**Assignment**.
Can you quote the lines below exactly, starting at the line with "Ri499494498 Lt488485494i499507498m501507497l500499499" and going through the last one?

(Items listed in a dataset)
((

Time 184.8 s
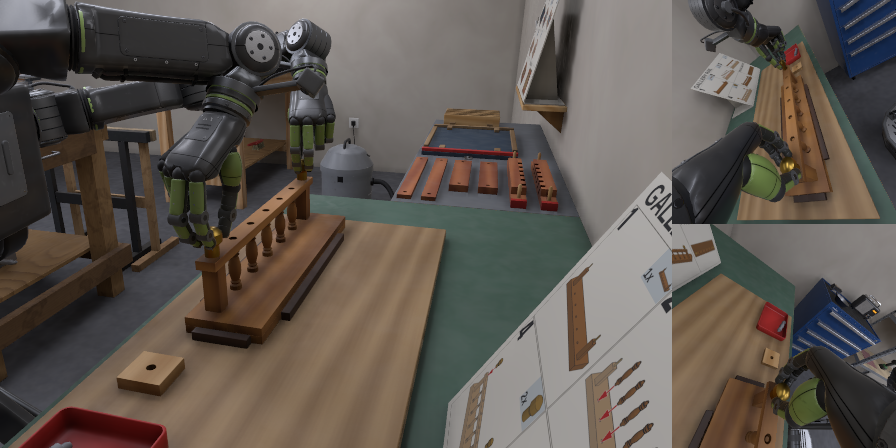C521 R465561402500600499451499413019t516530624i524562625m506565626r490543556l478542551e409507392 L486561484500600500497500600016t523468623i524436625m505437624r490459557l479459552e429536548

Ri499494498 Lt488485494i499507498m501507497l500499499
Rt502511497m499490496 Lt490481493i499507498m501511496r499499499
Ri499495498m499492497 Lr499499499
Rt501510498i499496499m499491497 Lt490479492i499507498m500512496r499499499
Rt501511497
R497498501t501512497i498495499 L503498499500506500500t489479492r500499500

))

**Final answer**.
Ri499494498 Lt488485494i499507498m501507497l500499499
Rt502511497m499490496 Lt490481493i499507498m501511496r499499499
Ri499495498m499492497 Lr499499499
Rt501510498i499496499m499491497 Lt490479492i499507498m500512496r499499499
Rt501511497
R497498501t501512497i498495499 L503498499500506500500t489479492r500499500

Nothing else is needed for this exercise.